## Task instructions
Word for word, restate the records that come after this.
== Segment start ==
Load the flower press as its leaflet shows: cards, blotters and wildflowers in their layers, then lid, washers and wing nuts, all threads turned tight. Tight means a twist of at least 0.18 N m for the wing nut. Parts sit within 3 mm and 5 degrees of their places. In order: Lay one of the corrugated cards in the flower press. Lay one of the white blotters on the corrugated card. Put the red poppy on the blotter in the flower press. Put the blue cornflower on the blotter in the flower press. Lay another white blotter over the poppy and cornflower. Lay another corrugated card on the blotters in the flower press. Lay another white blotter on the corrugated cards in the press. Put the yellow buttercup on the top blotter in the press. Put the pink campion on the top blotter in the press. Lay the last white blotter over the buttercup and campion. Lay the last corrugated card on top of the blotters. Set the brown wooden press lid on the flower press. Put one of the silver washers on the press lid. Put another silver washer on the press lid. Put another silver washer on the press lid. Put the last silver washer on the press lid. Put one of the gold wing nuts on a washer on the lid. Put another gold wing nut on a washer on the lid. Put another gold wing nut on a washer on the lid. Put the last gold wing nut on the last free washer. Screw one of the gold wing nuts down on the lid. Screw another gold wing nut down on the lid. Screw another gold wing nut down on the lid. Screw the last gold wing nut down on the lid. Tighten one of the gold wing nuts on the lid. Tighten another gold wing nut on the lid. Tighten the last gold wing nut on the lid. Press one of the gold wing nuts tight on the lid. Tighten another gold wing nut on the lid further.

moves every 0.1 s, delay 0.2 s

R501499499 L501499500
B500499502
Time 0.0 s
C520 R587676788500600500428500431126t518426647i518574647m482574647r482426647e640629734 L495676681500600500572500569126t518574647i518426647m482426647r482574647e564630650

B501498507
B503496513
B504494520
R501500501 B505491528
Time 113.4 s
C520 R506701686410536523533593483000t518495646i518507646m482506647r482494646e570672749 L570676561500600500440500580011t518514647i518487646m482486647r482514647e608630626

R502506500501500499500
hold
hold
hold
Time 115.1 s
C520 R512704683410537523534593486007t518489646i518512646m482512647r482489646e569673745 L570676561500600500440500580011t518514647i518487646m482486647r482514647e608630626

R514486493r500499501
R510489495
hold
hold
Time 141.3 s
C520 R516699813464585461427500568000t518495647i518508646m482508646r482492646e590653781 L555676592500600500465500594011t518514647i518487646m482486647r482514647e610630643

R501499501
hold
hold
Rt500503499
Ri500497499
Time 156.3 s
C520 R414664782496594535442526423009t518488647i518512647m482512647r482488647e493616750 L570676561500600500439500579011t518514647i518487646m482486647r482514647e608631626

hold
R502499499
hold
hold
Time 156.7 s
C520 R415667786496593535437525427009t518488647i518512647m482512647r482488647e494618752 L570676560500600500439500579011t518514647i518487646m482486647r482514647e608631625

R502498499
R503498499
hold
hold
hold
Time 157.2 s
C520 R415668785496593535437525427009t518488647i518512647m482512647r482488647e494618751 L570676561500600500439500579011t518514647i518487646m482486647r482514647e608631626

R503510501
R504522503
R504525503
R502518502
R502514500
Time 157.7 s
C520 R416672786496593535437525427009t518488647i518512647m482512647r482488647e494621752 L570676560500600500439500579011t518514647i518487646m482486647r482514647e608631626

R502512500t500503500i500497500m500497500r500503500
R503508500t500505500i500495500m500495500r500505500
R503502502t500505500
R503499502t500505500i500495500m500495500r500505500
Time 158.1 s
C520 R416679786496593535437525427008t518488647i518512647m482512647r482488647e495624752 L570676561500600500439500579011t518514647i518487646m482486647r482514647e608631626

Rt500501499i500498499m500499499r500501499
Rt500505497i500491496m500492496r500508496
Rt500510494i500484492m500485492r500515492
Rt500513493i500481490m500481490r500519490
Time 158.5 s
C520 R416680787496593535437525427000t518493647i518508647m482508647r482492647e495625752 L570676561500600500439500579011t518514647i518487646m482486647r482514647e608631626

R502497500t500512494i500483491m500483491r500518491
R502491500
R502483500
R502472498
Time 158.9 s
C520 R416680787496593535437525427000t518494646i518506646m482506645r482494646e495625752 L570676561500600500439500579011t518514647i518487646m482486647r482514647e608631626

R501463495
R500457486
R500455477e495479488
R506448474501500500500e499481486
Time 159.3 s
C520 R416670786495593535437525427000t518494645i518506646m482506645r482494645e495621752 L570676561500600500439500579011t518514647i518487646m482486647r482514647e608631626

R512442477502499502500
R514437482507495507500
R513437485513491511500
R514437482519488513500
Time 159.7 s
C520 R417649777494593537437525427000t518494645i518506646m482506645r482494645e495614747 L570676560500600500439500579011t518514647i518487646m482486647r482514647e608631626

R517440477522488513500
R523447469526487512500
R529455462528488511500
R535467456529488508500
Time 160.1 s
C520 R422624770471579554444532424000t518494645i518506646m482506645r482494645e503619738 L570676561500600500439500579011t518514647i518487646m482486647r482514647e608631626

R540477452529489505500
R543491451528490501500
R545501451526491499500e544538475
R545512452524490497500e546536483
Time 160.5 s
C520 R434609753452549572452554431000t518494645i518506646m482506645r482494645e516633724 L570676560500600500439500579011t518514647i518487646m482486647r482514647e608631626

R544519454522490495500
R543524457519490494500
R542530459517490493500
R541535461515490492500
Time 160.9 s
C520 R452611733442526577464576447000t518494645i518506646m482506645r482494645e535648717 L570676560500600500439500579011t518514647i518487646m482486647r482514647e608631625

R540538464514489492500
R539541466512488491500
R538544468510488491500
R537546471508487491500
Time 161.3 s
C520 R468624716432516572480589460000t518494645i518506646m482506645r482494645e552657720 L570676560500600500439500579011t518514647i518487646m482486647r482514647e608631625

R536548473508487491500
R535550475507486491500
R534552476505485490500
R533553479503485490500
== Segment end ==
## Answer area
Load the flower press as its leaflet shows: cards, blotters and wildflowers in their layers, then lid, washers and wing nuts, all threads turned tight. Tight means a twist of at least 0.18 N m for the wing nut. Parts sit within 3 mm and 5 degrees of their places. In order: Lay one of the corrugated cards in the flower press. Lay one of the white blotters on the corrugated card. Put the red poppy on the blotter in the flower press. Put the blue cornflower on the blotter in the flower press. Lay another white blotter over the poppy and cornflower. Lay another corrugated card on the blotters in the flower press. Lay another white blotter on the corrugated cards in the press. Put the yellow buttercup on the top blotter in the press. Put the pink campion on the top blotter in the press. Lay the last white blotter over the buttercup and campion. Lay the last corrugated card on top of the blotters. Set the brown wooden press lid on the flower press. Put one of the silver washers on the press lid. Put another silver washer on the press lid. Put another silver washer on the press lid. Put the last silver washer on the press lid. Put one of the gold wing nuts on a washer on the lid. Put another gold wing nut on a washer on the lid. Put another gold wing nut on a washer on the lid. Put the last gold wing nut on the last free washer. Screw one of the gold wing nuts down on the lid. Screw another gold wing nut down on the lid. Screw another gold wing nut down on the lid. Screw the last gold wing nut down on the lid. Tighten one of the gold wing nuts on the lid. Tighten another gold wing nut on the lid. Tighten the last gold wing nut on the lid. Press one of the gold wing nuts tight on the lid. Tighten another gold wing nut on the lid further.

moves every 0.1 s, delay 0.2 s

R501499499 L501499500
B500499502
Time 0.0 s
C520 R587676788500600500428500431126t518426647i518574647m482574647r482426647e640629734 L495676681500600500572500569126t518574647i518426647m482426647r482574647e564630650

B501498507
B503496513
B504494520
R501500501 B505491528
Time 113.4 s
C520 R506701686410536523533593483000t518495646i518507646m482506647r482494646e570672749 L570676561500600500440500580011t518514647i518487646m482486647r482514647e608630626

R502506500501500499500
hold
hold
hold
Time 115.1 s
C520 R512704683410537523534593486007t518489646i518512646m482512647r482489646e569673745 L570676561500600500440500580011t518514647i518487646m482486647r482514647e608630626

R514486493r500499501
R510489495
hold
hold
Time 141.3 s
C520 R516699813464585461427500568000t518495647i518508646m482508646r482492646e590653781 L555676592500600500465500594011t518514647i518487646m482486647r482514647e610630643

R501499501
hold
hold
Rt500503499
Ri500497499
Time 156.3 s
C520 R414664782496594535442526423009t518488647i518512647m482512647r482488647e493616750 L570676561500600500439500579011t518514647i518487646m482486647r482514647e608631626

hold
R502499499
hold
hold
Time 156.7 s
C520 R415667786496593535437525427009t518488647i518512647m482512647r482488647e494618752 L570676560500600500439500579011t518514647i518487646m482486647r482514647e608631625

R502498499
R503498499
hold
hold
hold
Time 157.2 s
C520 R415668785496593535437525427009t518488647i518512647m482512647r482488647e494618751 L570676561500600500439500579011t518514647i518487646m482486647r482514647e608631626

R503510501
R504522503
R504525503
R502518502
R502514500
Time 157.7 s
C520 R416672786496593535437525427009t518488647i518512647m482512647r482488647e494621752 L570676560500600500439500579011t518514647i518487646m482486647r482514647e608631626

R502512500t500503500i500497500m500497500r500503500
R503508500t500505500i500495500m500495500r500505500
R503502502t500505500
R503499502t500505500i500495500m500495500r500505500
Time 158.1 s
C520 R416679786496593535437525427008t518488647i518512647m482512647r482488647e495624752 L570676561500600500439500579011t518514647i518487646m482486647r482514647e608631626

Rt500501499i500498499m500499499r500501499
Rt500505497i500491496m500492496r500508496
Rt500510494i500484492m500485492r500515492
Rt500513493i500481490m500481490r500519490
Time 158.5 s
C520 R416680787496593535437525427000t518493647i518508647m482508647r482492647e495625752 L570676561500600500439500579011t518514647i518487646m482486647r482514647e608631626

R502497500t500512494i500483491m500483491r500518491
R502491500
R502483500
R502472498
Time 158.9 s
C520 R416680787496593535437525427000t518494646i518506646m482506645r482494646e495625752 L570676561500600500439500579011t518514647i518487646m482486647r482514647e608631626

R501463495
R500457486
R500455477e495479488
R506448474501500500500e499481486
Time 159.3 s
C520 R416670786495593535437525427000t518494645i518506646m482506645r482494645e495621752 L570676561500600500439500579011t518514647i518487646m482486647r482514647e608631626

R512442477502499502500
R514437482507495507500
R513437485513491511500
R514437482519488513500
Time 159.7 s
C520 R417649777494593537437525427000t518494645i518506646m482506645r482494645e495614747 L570676560500600500439500579011t518514647i518487646m482486647r482514647e608631626

R517440477522488513500
R523447469526487512500
R529455462528488511500
R535467456529488508500
Time 160.1 s
C520 R422624770471579554444532424000t518494645i518506646m482506645r482494645e503619738 L570676561500600500439500579011t518514647i518487646m482486647r482514647e608631626

R540477452529489505500
R543491451528490501500
R545501451526491499500e544538475
R545512452524490497500e546536483
Time 160.5 s
C520 R434609753452549572452554431000t518494645i518506646m482506645r482494645e516633724 L570676560500600500439500579011t518514647i518487646m482486647r482514647e608631626

R544519454522490495500
R543524457519490494500
R542530459517490493500
R541535461515490492500
Time 160.9 s
C520 R452611733442526577464576447000t518494645i518506646m482506645r482494645e535648717 L570676560500600500439500579011t518514647i518487646m482486647r482514647e608631625

R540538464514489492500
R539541466512488491500
R538544468510488491500
R537546471508487491500
Time 161.3 s
C520 R468624716432516572480589460000t518494645i518506646m482506645r482494645e552657720 L570676560500600500439500579011t518514647i518487646m482486647r482514647e608631625

R536548473508487491500
R535550475507486491500
R534552476505485490500
R533553479503485490500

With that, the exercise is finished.